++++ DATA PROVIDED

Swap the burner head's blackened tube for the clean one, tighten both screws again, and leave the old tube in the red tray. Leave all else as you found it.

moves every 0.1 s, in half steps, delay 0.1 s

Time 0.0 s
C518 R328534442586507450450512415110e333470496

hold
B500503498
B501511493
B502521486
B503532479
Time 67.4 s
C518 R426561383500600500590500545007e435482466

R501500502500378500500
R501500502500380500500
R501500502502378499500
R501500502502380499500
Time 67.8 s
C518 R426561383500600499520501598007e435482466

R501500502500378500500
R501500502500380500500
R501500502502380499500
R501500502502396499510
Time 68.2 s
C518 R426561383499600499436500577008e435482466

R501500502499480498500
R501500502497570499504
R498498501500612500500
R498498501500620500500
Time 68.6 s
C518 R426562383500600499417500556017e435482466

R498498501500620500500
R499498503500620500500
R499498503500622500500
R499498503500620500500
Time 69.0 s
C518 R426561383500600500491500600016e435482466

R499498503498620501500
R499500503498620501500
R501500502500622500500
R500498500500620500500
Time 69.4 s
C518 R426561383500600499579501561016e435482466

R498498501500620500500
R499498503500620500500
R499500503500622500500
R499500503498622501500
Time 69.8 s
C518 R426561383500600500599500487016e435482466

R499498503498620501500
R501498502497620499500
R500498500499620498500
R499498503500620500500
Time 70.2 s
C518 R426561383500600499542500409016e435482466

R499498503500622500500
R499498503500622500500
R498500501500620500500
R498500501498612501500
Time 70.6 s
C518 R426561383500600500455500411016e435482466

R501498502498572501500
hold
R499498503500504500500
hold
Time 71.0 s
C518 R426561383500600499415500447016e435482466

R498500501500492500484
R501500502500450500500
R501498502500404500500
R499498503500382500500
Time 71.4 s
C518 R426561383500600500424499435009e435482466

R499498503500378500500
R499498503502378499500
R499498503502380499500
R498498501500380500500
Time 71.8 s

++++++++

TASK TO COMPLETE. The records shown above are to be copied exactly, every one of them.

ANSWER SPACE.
Swap the burner head's blackened tube for the clean one, tighten both screws again, and leave the old tube in the red tray. Leave all else as you found it.

moves every 0.1 s, in half steps, delay 0.1 s

Time 0.0 s
C518 R328534442586507450450512415110e333470496

hold
B500503498
B501511493
B502521486
B503532479
Time 67.4 s
C518 R426561383500600500590500545007e435482466

R501500502500378500500
R501500502500380500500
R501500502502378499500
R501500502502380499500
Time 67.8 s
C518 R426561383500600499520501598007e435482466

R501500502500378500500
R501500502500380500500
R501500502502380499500
R501500502502396499510
Time 68.2 s
C518 R426561383499600499436500577008e435482466

R501500502499480498500
R501500502497570499504
R498498501500612500500
R498498501500620500500
Time 68.6 s
C518 R426562383500600499417500556017e435482466

R498498501500620500500
R499498503500620500500
R499498503500622500500
R499498503500620500500
Time 69.0 s
C518 R426561383500600500491500600016e435482466

R499498503498620501500
R499500503498620501500
R501500502500622500500
R500498500500620500500
Time 69.4 s
C518 R426561383500600499579501561016e435482466

R498498501500620500500
R499498503500620500500
R499500503500622500500
R499500503498622501500
Time 69.8 s
C518 R426561383500600500599500487016e435482466

R499498503498620501500
R501498502497620499500
R500498500499620498500
R499498503500620500500
Time 70.2 s
C518 R426561383500600499542500409016e435482466

R499498503500622500500
R499498503500622500500
R498500501500620500500
R498500501498612501500
Time 70.6 s
C518 R426561383500600500455500411016e435482466

R501498502498572501500
hold
R499498503500504500500
hold
Time 71.0 s
C518 R426561383500600499415500447016e435482466

R498500501500492500484
R501500502500450500500
R501498502500404500500
R499498503500382500500
Time 71.4 s
C518 R426561383500600500424499435009e435482466

R499498503500378500500
R499498503502378499500
R499498503502380499500
R498498501500380500500
Time 71.8 s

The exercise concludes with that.